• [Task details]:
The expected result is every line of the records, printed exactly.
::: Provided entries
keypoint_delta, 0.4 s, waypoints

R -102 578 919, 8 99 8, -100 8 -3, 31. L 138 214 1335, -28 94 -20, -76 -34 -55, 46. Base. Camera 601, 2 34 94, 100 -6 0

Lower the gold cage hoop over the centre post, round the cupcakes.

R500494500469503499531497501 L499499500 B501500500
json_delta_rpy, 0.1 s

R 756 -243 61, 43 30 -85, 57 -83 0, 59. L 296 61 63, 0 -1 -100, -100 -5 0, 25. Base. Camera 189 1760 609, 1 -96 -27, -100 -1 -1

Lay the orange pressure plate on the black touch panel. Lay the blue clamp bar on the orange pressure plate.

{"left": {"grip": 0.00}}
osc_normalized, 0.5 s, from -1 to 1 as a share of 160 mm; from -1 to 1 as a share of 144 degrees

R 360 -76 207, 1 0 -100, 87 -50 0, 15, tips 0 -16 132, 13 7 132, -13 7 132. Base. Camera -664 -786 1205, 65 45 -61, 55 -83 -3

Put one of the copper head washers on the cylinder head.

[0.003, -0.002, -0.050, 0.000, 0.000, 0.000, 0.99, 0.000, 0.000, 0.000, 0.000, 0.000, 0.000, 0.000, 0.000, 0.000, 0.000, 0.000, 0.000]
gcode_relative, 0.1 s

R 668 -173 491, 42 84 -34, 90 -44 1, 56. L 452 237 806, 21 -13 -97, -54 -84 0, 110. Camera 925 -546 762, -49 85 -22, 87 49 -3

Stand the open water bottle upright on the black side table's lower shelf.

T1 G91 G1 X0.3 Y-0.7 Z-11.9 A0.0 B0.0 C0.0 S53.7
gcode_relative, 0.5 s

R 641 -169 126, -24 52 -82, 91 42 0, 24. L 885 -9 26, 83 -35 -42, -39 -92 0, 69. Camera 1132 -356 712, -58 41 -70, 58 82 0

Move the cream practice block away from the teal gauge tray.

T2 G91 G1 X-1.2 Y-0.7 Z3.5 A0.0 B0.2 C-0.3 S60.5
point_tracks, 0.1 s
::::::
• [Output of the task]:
keypoint_delta, 0.4 s, waypoints

R -102 578 919, 8 99 8, -100 8 -3, 31. L 138 214 1335, -28 94 -20, -76 -34 -55, 46. Base. Camera 601, 2 34 94, 100 -6 0

Lower the gold cage hoop over the centre post, round the cupcakes.

R500494500469503499531497501 L499499500 B501500500
json_delta_rpy, 0.1 s

R 756 -243 61, 43 30 -85, 57 -83 0, 59. L 296 61 63, 0 -1 -100, -100 -5 0, 25. Base. Camera 189 1760 609, 1 -96 -27, -100 -1 -1

Lay the orange pressure plate on the black touch panel. Lay the blue clamp bar on the orange pressure plate.

{"left": {"grip": 0.00}}
osc_normalized, 0.5 s, from -1 to 1 as a share of 160 mm; from -1 to 1 as a share of 144 degrees

R 360 -76 207, 1 0 -100, 87 -50 0, 15, tips 0 -16 132, 13 7 132, -13 7 132. Base. Camera -664 -786 1205, 65 45 -61, 55 -83 -3

Put one of the copper head washers on the cylinder head.

[0.003, -0.002, -0.050, 0.000, 0.000, 0.000, 0.99, 0.000, 0.000, 0.000, 0.000, 0.000, 0.000, 0.000, 0.000, 0.000, 0.000, 0.000, 0.000]
gcode_relative, 0.1 s

R 668 -173 491, 42 84 -34, 90 -44 1, 56. L 452 237 806, 21 -13 -97, -54 -84 0, 110. Camera 925 -546 762, -49 85 -22, 87 49 -3

Stand the open water bottle upright on the black side table's lower shelf.

T1 G91 G1 X0.3 Y-0.7 Z-11.9 A0.0 B0.0 C0.0 S53.7
gcode_relative, 0.5 s

R 641 -169 126, -24 52 -82, 91 42 0, 24. L 885 -9 26, 83 -35 -42, -39 -92 0, 69. Camera 1132 -356 712, -58 41 -70, 58 82 0

Move the cream practice block away from the teal gauge tray.

T2 G91 G1 X-1.2 Y-0.7 Z3.5 A0.0 B0.2 C-0.3 S60.5
point_tracks, 0.1 s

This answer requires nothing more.